Vidéos de Sainte-Soline : « Quand une doctrine de maintien de l’ordre a pour pivot l’usage des armes, elle produit forcément des violences systémiques »
Consignes illégales, tirs dangereux, insultes : publiées par Mediapart et Libération, les vidéos enregistrées par les caméras-piétons des gendarmes mobiles qui sont intervenus, le 25 mars 2023, à Sainte-Soline (Deux-Sèvres), lors d’une manifestation contre une mégabassine, révèlent nombre de manquements. Les forces de l’ordre sont-elles de plus en plus violentes ? Nous avons posé la question au politiste Sebastian Roché, directeur de recherche au CNRS et coauteur de La Police contre la rue (Grasset, 2023). Il a publié en 2024, dans la revue juridique Civitas Europa, avec la doctorante Laural Miller, de l’Ecole des hautes études en sciences sociales et de l’université Grenoble-Alpes, une étude concluant à une « escalade de la violence » du côté des forces de l’ordre.
Que vous inspirent les vidéos enregistrées par les caméras-piétons des gendarmes mobiles, lors de la manifestation contre la mégabassine de Sainte-Soline ?
Les vidéos publiées par Libération et Mediapart viennent confirmer ce que les images existantes et les rapports des observateurs indépendants avaient déjà souligné : le niveau des violences policières par l’usage, hors cadre éthique et hors cadre légal, des armes à feu dites « à létalité réduite » – les lanceurs de balles de défense (LBD) ou de grenades lacrymogènes ainsi que les grenades explosives – constitue aujourd’hui un problème de premier ordre.
Ce que nous disent ces images, c’est que le contrôle des gendarmes n’est pas réalisé de manière satisfaisante par la hiérarchie sur place. Comment justifier que des professionnels armés qui ont été recrutés et entraînés pour opérer dans un cadre légal précis se félicitent de mutiler des manifestants ? Comment comprendre que les responsables du groupe de gendarmes les laissent faire, voire les encouragent, à faire un usage illégal des LBD ou des lanceurs de grenades en préconisant des « tirs tendus » ?

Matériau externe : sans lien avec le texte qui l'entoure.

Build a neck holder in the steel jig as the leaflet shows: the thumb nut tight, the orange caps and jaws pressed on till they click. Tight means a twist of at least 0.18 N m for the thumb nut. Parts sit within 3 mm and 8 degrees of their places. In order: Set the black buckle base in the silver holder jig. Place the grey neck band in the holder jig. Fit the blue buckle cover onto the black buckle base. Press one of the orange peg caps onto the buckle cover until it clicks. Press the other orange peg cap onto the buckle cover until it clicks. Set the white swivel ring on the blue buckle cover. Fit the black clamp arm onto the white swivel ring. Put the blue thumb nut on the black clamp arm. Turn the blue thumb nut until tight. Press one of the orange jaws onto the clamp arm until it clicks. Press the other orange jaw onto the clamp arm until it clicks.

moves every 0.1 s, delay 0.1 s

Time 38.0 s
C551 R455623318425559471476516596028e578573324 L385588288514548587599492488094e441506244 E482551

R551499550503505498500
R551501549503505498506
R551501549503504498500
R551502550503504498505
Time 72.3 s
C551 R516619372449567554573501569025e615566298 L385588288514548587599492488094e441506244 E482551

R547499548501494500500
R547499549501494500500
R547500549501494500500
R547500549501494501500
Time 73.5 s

Ces agents qui tirent sur des citoyens en colère ne représentant aucune menace pour la République ne sont pas isolés : ils sont en groupe et ils travaillent avec le soutien de leur encadrement. C’est d’ailleurs sous l’autorité du colonel qui dirige les opérations sur place que des unités sur quads ont été envoyés dans la mêlée : ils tirent au LBD ou au lanceur de grenades sur une foule en mouvement. C’est une situation accablante – et à peine croyable.(…)
L’IGGN n’a pas l’obligation procédurale de mettre en œuvre le « contradictoire », c’est-à-dire l’écoute des victimes ou des témoins des tirs – et c’est ainsi qu’elle conclut à la parfaite légalité du comportement des gendarmes engagés à Sainte-Soline sur la base des déclarations… des gendarmes ! (…)
Si l’on veut savoir ce qu’il s’est passé à Sainte-Soline, il faut donc questionner le cabinet du ministre qui était aux commandes, Gérald Darmanin, mais aussi le ministre lui-même.
C’est à ce niveau de responsabilité que le dispositif a été planifié :(…)
Les déclarations des gendarmes publiées par Mediapart et Libération témoignent d’une transformation de la culture professionnelle des forces de l’ordre : elles ont épousé une logique d’escalade et de confrontation. Depuis 2018, il n’y a jamais eu, en France, moins de 10 000 munitions de LBD et de grenades explosives tirées chaque année par la police et par la gendarmerie, alors qu’il y en avait moins de 500 par an avant 2015. Le modèle de l’affrontement porté par une police française allergique à la désescalade et valorisé publiquement par les préfets de police successifs de Paris est en train de contaminer la gendarmerie.
(…) lorsqu’on voit, grâce à ces vidéos, le comportement des gendarmes et de leur encadrement sur le terrain, l’expression « violences policières systémiques » est la plus appropriée.